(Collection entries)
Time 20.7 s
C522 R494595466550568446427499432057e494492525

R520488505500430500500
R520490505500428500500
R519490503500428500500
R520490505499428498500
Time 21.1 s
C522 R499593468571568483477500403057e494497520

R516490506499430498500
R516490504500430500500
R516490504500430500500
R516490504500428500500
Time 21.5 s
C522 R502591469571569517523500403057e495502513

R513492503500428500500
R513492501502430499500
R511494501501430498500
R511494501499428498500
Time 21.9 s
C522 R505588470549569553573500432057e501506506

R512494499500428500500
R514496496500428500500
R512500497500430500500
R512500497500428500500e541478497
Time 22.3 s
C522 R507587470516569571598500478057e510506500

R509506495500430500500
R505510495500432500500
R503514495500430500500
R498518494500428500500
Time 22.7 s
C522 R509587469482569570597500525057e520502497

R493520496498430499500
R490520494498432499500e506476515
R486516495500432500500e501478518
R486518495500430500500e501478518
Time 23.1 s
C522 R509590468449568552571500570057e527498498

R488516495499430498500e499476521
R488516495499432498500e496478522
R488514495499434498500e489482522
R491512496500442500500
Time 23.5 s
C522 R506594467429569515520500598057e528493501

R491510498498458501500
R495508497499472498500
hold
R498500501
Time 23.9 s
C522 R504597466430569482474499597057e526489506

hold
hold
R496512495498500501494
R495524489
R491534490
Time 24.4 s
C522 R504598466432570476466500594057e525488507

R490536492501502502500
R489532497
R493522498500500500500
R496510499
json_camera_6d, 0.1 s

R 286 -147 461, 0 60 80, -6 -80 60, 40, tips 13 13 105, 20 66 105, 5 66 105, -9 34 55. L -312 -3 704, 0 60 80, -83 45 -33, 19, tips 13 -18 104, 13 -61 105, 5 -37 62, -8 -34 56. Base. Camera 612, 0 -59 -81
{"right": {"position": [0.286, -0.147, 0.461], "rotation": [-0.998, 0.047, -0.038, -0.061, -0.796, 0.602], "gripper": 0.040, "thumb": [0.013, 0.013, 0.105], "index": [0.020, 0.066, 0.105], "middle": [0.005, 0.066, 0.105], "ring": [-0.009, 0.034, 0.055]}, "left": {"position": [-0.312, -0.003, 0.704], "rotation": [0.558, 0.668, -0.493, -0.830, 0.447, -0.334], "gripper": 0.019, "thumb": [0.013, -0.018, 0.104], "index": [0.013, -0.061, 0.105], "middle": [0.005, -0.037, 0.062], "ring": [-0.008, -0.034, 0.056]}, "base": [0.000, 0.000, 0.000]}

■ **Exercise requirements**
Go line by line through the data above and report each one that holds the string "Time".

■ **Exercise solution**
Time 20.7 s
Time 21.1 s
Time 21.5 s
Time 21.9 s
Time 22.3 s
Time 22.7 s
Time 23.1 s
Time 23.5 s
Time 23.9 s
Time 24.4 s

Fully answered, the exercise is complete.